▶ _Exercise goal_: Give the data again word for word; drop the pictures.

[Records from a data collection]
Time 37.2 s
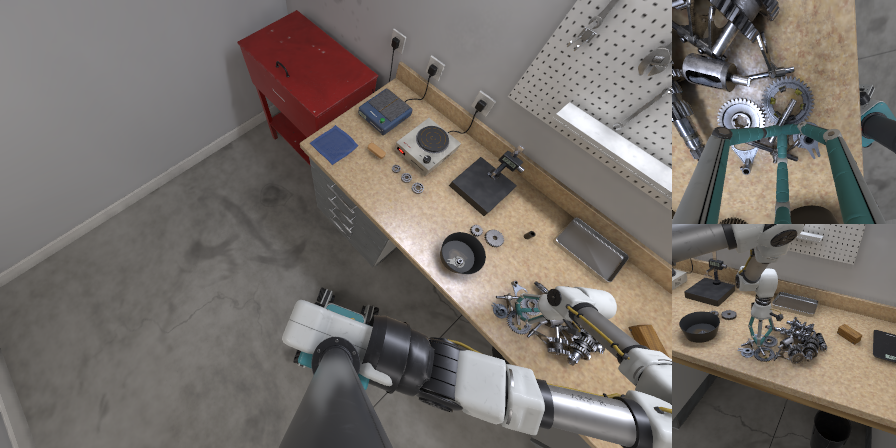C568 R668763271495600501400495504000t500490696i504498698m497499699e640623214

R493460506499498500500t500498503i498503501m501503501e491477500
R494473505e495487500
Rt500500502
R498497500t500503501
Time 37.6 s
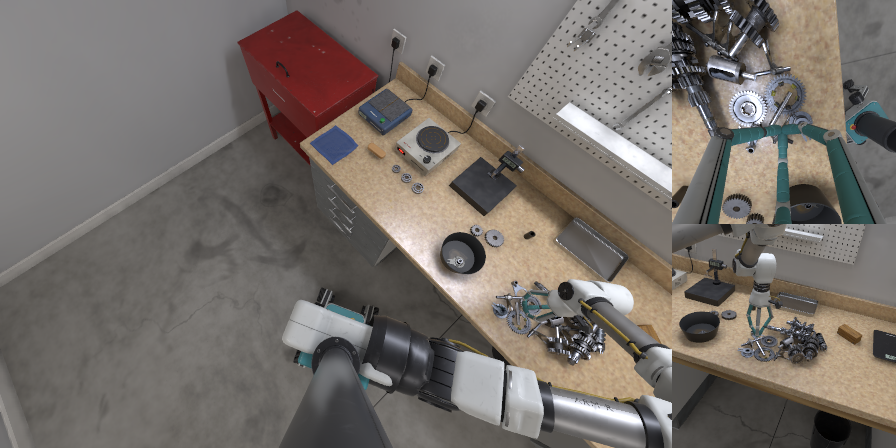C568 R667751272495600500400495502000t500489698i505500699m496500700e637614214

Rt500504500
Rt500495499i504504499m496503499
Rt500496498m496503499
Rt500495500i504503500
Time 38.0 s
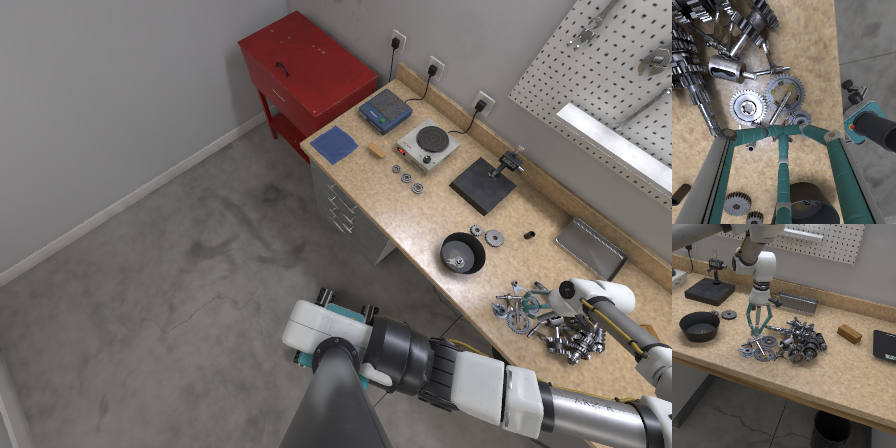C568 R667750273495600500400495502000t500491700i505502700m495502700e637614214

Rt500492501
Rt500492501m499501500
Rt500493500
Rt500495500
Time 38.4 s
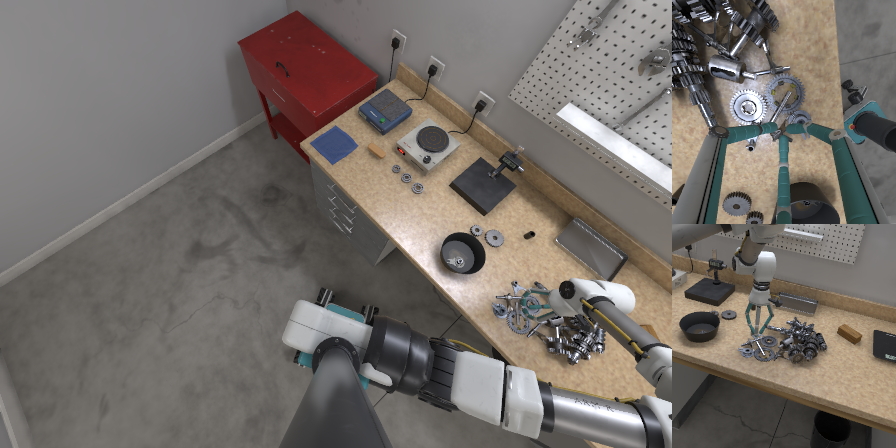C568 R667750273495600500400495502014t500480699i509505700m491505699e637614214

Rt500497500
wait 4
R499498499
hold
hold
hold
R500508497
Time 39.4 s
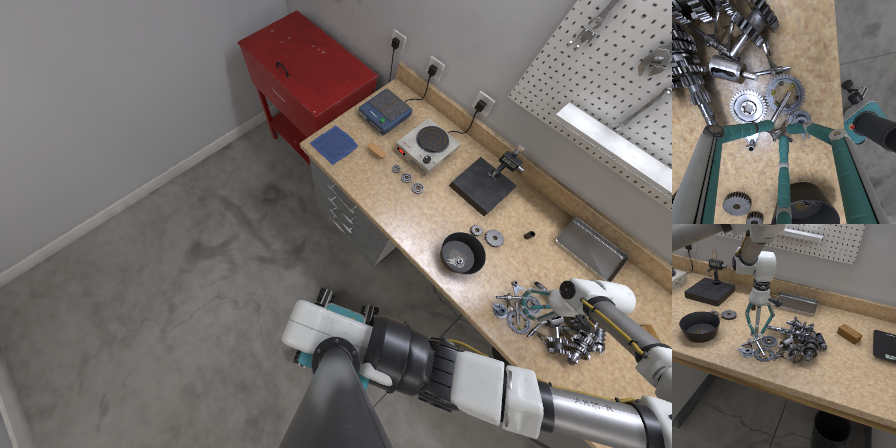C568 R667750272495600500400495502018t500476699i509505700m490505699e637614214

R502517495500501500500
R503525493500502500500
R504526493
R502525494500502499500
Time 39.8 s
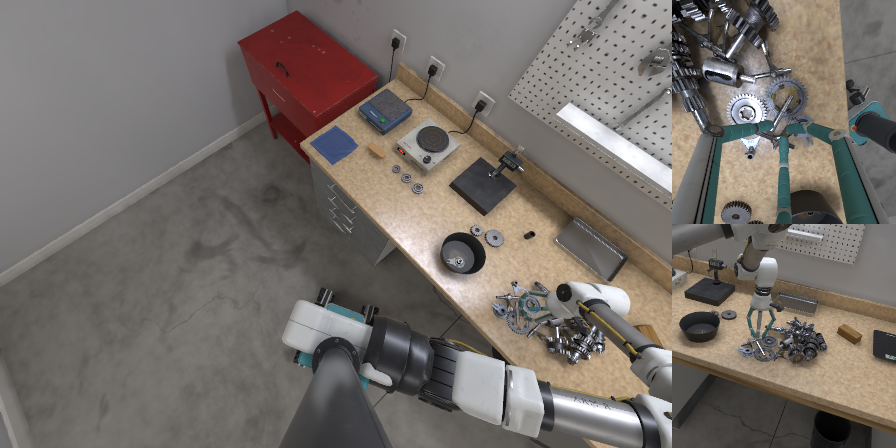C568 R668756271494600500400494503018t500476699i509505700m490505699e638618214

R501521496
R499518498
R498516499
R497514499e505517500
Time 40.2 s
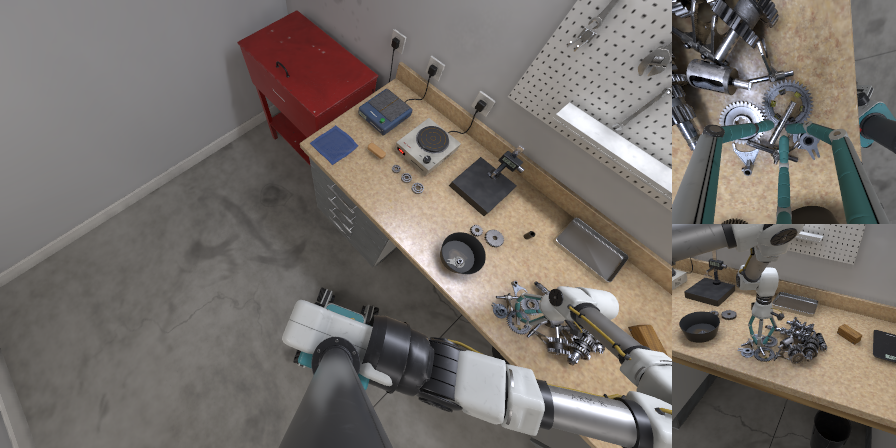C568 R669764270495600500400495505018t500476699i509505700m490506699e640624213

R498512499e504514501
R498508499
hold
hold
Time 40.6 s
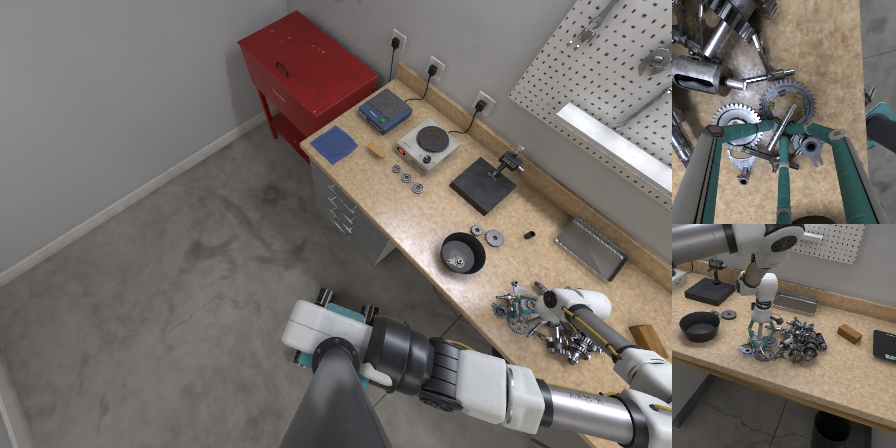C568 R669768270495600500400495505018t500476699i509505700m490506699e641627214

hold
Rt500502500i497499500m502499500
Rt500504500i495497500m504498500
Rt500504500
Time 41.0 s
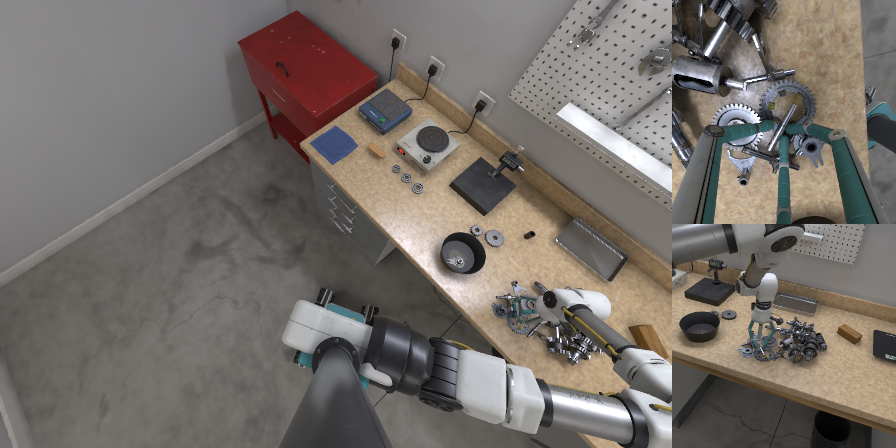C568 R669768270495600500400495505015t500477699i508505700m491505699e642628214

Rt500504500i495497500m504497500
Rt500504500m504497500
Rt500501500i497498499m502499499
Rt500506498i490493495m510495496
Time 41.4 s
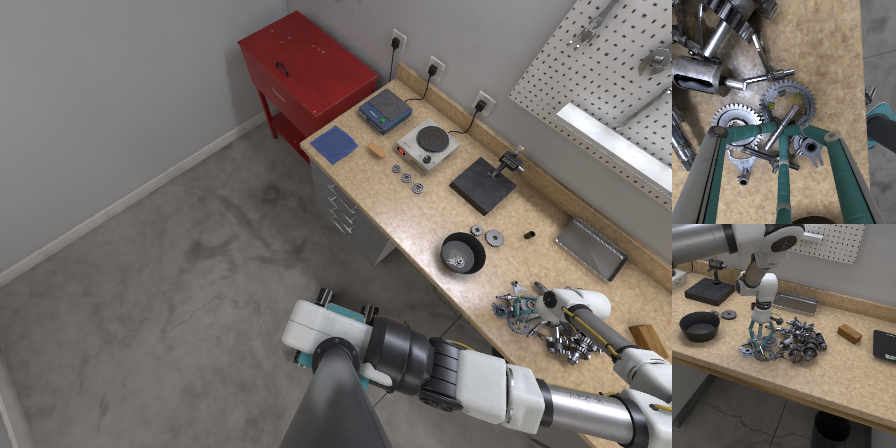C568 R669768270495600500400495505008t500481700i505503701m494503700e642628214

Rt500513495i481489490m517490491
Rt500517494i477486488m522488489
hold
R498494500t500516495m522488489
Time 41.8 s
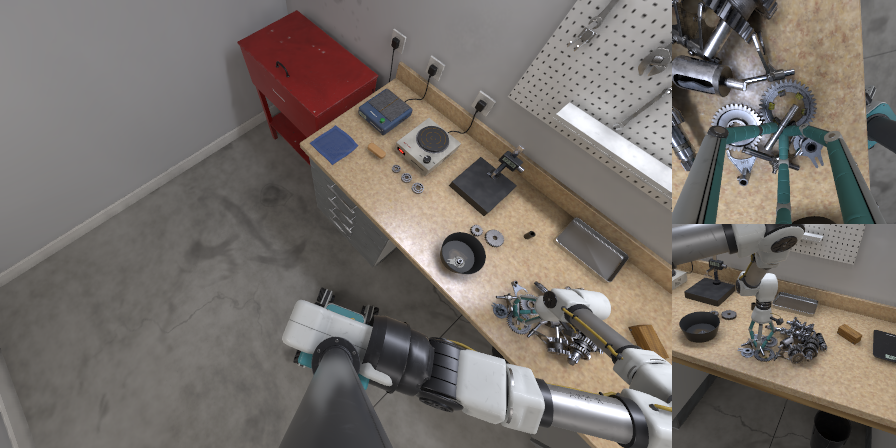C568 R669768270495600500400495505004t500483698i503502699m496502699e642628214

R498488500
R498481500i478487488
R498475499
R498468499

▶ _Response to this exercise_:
Time 37.2 s
C568 R668763271495600501400495504000t500490696i504498698m497499699e640623214

R493460506499498500500t500498503i498503501m501503501e491477500
R494473505e495487500
Rt500500502
R498497500t500503501
Time 37.6 s
C568 R667751272495600500400495502000t500489698i505500699m496500700e637614214

Rt500504500
Rt500495499i504504499m496503499
Rt500496498m496503499
Rt500495500i504503500
Time 38.0 s
C568 R667750273495600500400495502000t500491700i505502700m495502700e637614214

Rt500492501
Rt500492501m499501500
Rt500493500
Rt500495500
Time 38.4 s
C568 R667750273495600500400495502014t500480699i509505700m491505699e637614214

Rt500497500
wait 4
R499498499
hold
hold
hold
R500508497
Time 39.4 s
C568 R667750272495600500400495502018t500476699i509505700m490505699e637614214

R502517495500501500500
R503525493500502500500
R504526493
R502525494500502499500
Time 39.8 s
C568 R668756271494600500400494503018t500476699i509505700m490505699e638618214

R501521496
R499518498
R498516499
R497514499e505517500
Time 40.2 s
C568 R669764270495600500400495505018t500476699i509505700m490506699e640624213

R498512499e504514501
R498508499
hold
hold
Time 40.6 s
C568 R669768270495600500400495505018t500476699i509505700m490506699e641627214

hold
Rt500502500i497499500m502499500
Rt500504500i495497500m504498500
Rt500504500
Time 41.0 s
C568 R669768270495600500400495505015t500477699i508505700m491505699e642628214

Rt500504500i495497500m504497500
Rt500504500m504497500
Rt500501500i497498499m502499499
Rt500506498i490493495m510495496
Time 41.4 s
C568 R669768270495600500400495505008t500481700i505503701m494503700e642628214

Rt500513495i481489490m517490491
Rt500517494i477486488m522488489
hold
R498494500t500516495m522488489
Time 41.8 s
C568 R669768270495600500400495505004t500483698i503502699m496502699e642628214

R498488500
R498481500i478487488
R498475499
R498468499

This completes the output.